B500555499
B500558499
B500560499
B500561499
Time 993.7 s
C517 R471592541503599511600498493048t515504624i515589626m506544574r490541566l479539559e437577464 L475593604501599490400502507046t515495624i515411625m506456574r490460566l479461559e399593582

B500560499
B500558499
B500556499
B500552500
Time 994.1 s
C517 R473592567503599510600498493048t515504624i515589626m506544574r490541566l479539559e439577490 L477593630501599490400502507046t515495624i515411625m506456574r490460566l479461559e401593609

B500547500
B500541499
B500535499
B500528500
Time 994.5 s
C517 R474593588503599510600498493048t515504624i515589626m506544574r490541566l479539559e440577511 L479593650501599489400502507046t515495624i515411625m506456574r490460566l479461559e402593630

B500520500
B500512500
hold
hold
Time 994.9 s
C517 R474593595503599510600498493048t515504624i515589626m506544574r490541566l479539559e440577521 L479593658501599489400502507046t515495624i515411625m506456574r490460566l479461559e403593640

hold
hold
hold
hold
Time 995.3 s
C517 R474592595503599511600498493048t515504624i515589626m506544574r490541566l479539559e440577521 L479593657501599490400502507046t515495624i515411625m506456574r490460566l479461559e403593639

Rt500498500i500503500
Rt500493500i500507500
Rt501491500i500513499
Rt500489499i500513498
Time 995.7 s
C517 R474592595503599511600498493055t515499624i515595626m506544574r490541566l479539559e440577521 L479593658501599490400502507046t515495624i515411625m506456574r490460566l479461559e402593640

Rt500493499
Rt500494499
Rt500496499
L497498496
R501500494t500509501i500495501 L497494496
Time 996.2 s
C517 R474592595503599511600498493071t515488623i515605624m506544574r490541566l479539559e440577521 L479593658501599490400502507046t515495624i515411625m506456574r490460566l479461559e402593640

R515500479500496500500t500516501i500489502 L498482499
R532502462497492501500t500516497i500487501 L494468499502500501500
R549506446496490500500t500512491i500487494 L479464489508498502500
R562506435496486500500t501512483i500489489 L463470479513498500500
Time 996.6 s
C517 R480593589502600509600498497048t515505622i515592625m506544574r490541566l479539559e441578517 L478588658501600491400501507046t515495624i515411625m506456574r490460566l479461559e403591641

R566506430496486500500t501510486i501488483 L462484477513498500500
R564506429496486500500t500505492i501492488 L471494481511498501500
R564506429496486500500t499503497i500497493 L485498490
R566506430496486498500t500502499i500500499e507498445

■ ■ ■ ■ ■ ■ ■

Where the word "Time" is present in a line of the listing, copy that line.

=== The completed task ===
Time 993.7 s
Time 994.1 s
Time 994.5 s
Time 994.9 s
Time 995.3 s
Time 995.7 s
Time 996.2 s
Time 996.6 s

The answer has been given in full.